Hayley Podschun, Jade Jones, and Amy Keum in Vanities-The Musical (Carol Rosegg)


Do you want to spend two hours watching a show about nothing? No, I'm not talking about binging the fourth season of Seinfeld. I’m talking about watching the Vanities, a musical written by Jack Heifner (which first premiered January 15, 1976), now produced by the Off-Broadway York Theatre.


If you do have a special fetish for plot lines that go nowhere, then it may be perfect for you. Vanities tells the story of three cheerleaders in 1960’s America who spend the majority of their time gossiping about boyfriends, planning for homecoming, and raving about being ‘noble’ sorority girls. And that's pretty much it. Every scene, showing the girls getting progressively older, recycles that tired and overused trope of shallow school girls deciding between a husband and a career, only to mature and realize that they can be strong independent women. Wow, no way! It fails to offer any meaningful commentary on the lives of young women navigating a confusing world with an array of real challenges. After an endless exposition stuffed with meaningless minutiae, the audience is left waiting breathlessly for interesting conflict to emerge, new characters to appear, or for a set change to finally take place. Save your breath.

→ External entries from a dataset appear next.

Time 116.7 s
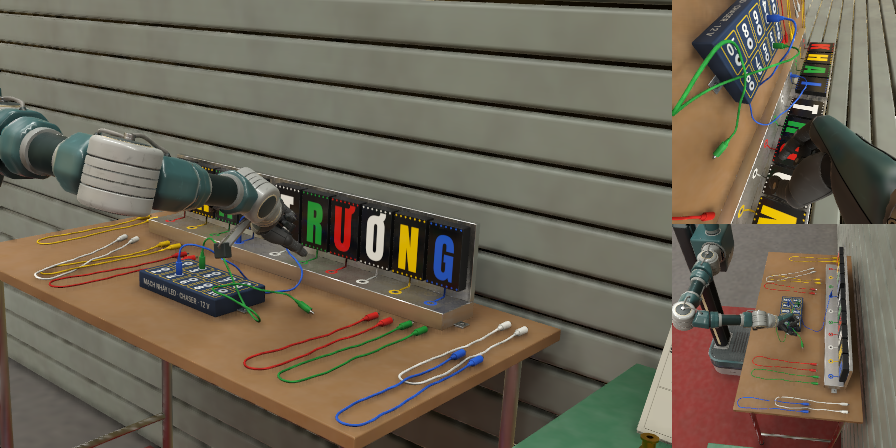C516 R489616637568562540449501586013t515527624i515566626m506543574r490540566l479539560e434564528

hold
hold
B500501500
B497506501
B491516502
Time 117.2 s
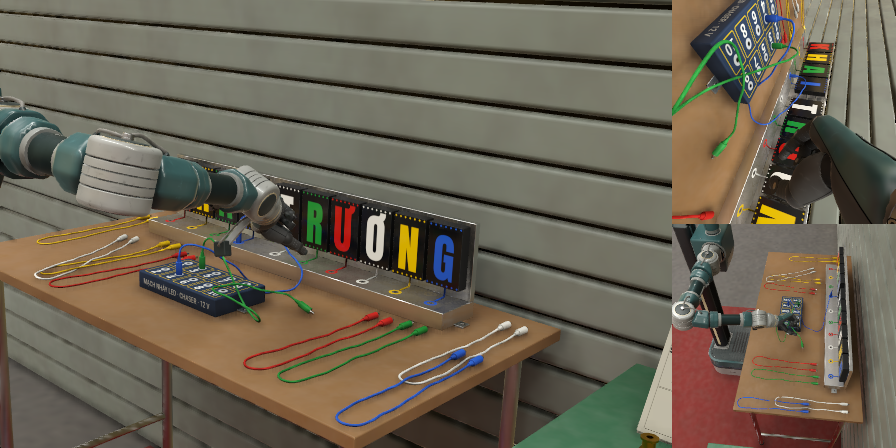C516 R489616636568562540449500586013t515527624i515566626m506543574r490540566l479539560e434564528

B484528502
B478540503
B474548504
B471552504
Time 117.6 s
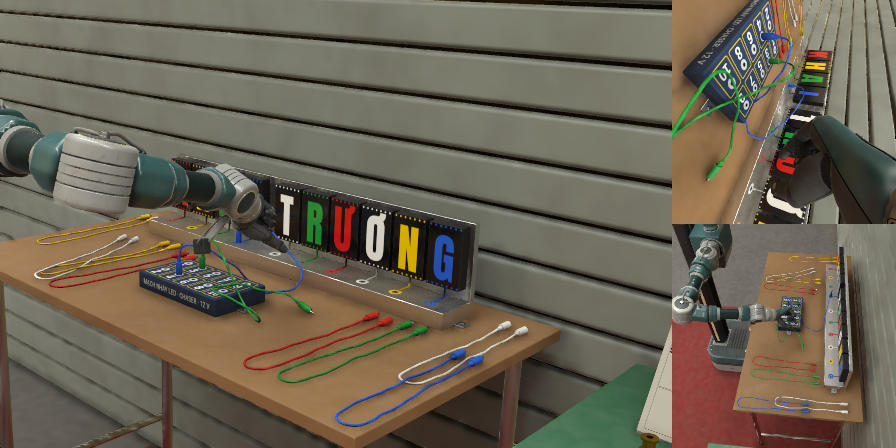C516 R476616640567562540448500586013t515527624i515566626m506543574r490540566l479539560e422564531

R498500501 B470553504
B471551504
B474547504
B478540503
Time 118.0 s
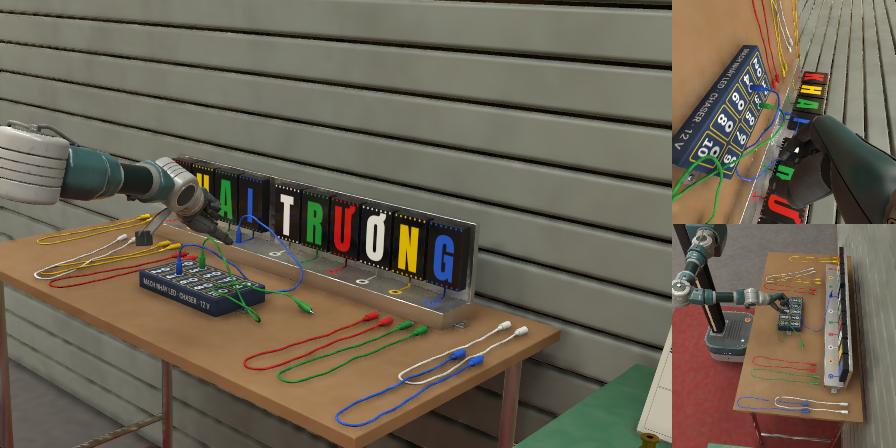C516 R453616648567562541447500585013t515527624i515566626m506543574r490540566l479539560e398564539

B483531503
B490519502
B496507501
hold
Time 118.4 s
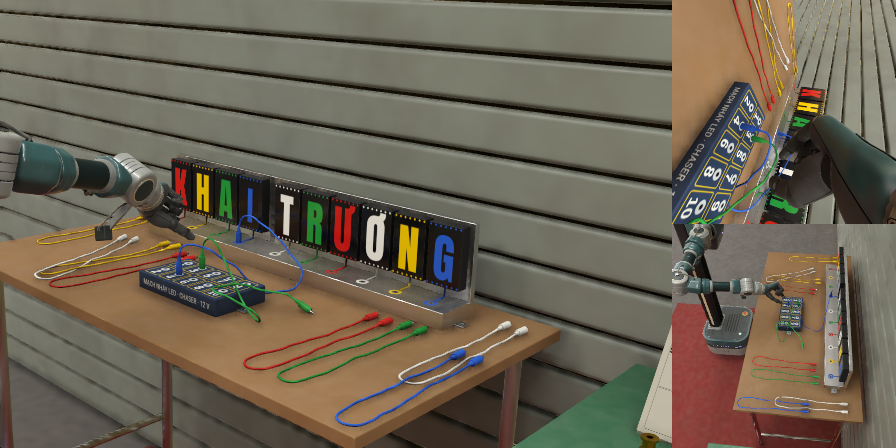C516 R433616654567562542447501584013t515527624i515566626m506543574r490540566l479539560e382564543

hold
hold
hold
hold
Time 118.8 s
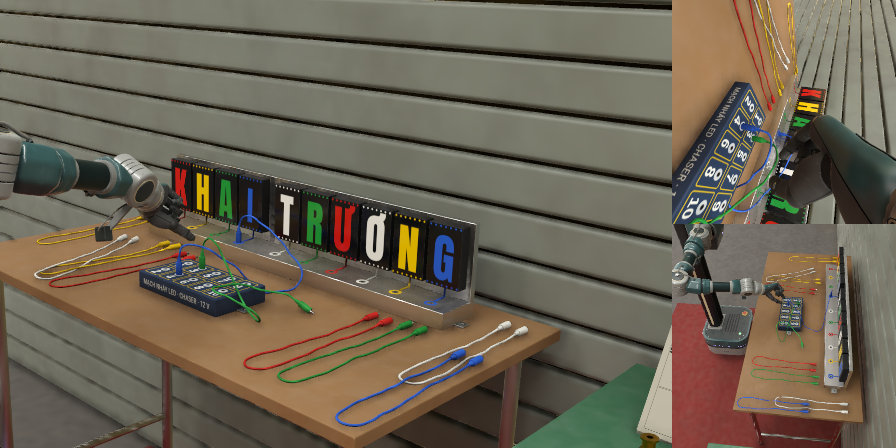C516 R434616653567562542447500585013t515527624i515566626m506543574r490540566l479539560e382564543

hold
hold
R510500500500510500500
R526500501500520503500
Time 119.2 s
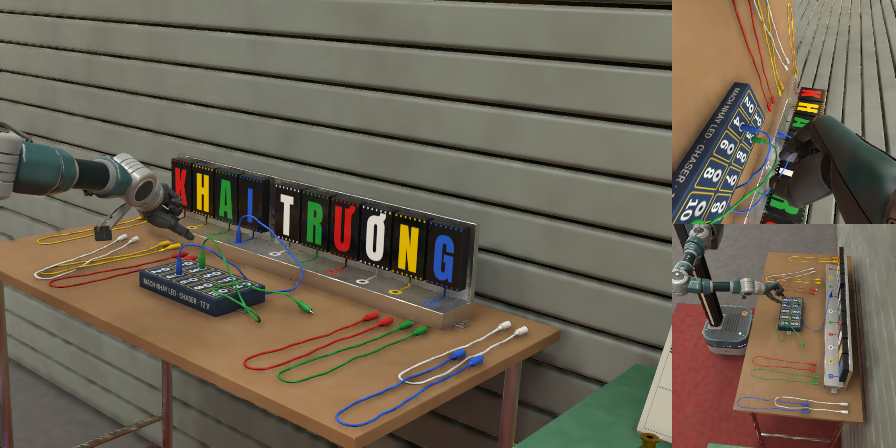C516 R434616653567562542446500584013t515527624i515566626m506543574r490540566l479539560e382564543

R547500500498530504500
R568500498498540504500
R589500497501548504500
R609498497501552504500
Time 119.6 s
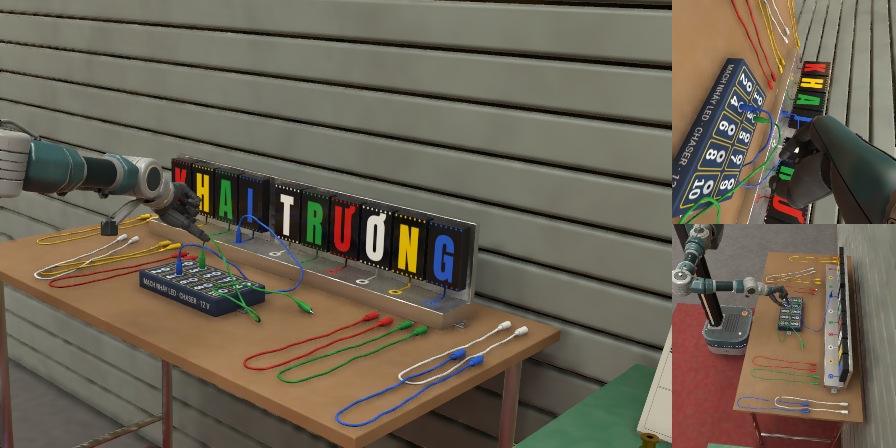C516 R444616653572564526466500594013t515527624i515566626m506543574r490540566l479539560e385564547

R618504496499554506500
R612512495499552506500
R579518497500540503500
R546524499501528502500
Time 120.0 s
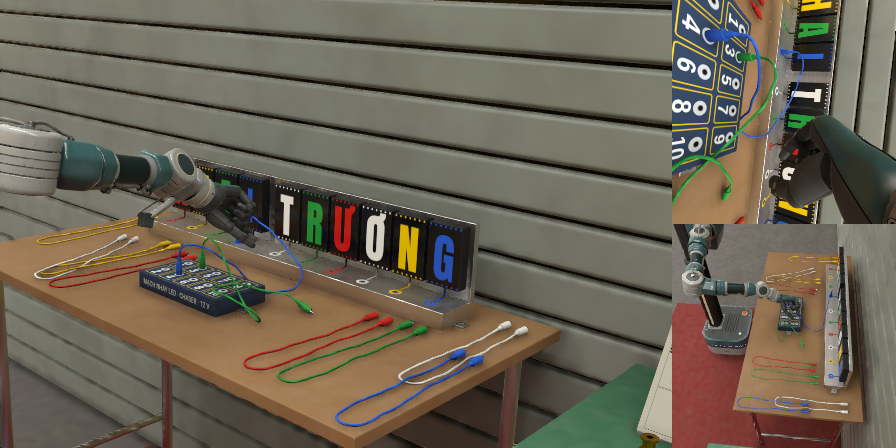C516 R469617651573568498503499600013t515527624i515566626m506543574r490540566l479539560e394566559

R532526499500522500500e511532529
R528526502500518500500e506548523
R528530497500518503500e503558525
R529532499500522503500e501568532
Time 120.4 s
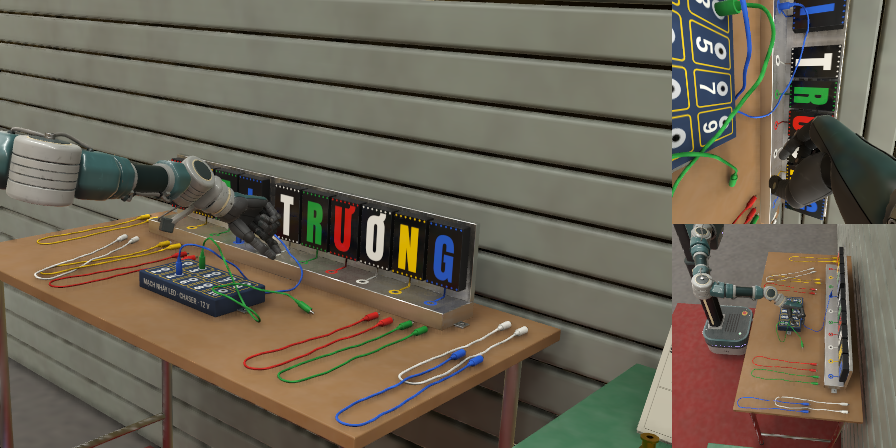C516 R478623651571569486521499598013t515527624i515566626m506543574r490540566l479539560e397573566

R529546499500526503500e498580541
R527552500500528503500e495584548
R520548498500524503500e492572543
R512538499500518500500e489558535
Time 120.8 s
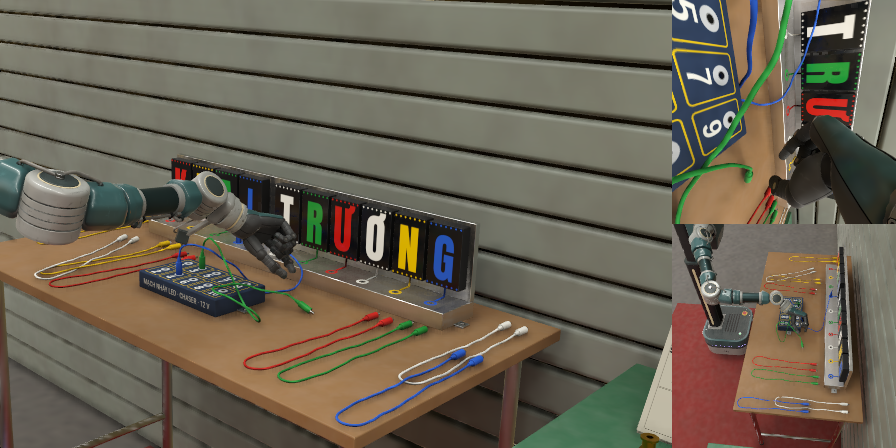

To add insult to injury, the nonexistent plot is complimented by a static stage design reminiscent of a surgeon's wet dream: antiseptic white walls filled with alabaster white furniture. Is this lack of color an attempt to make some profound conceptual statement? I’ll leave that to the dramaturgs. What’s certain is that a colorless design makes little narrative sense considering the story takes place in the bedroom of teenage girls. As the audience struggles to make sense of the scenery, mannequins roll in and out with new outfits each time to demonstrate the passing of time. How exciting.


(Carol Rosegg)


The score by David Kirshenbaum is described by York as, “infectious…playfully echoing the genres of music from the three decades contained within the play.” Unfortunately, the only thing that the score is infected by is a lack of variation: virtually every song fits the typical pop rock mold. This pop rock pathology is exacerbated by bad vocal sound quality and a band that drowns out the singing (following a strange trend of unreasonably loud musicals). Granted, the actual singing of the actresses is sweet and well-developed. It is clear that they are talented vocalists. But excuse me, whose brilliant idea was it to place the band in a remote location, only to be revealed at the final curtain? Without that reveal, it would have been unclear that a live band is playing at all! Showing the musicians throughout the course of the musical was a missed opportunity to provide some much needed respite for an inevitably bored audience.


York Theatre’s Vanities is a forgettable and mediocre production that offers little in the way of entertainment or substance. Its tired tropes and lackluster execution make it a prime example of everything that is wrong with modern-day musical theater. You will be sitting at the edge of your seat waiting for conflict to emerge, only to be woefully disappointed. Save your money and skip this one.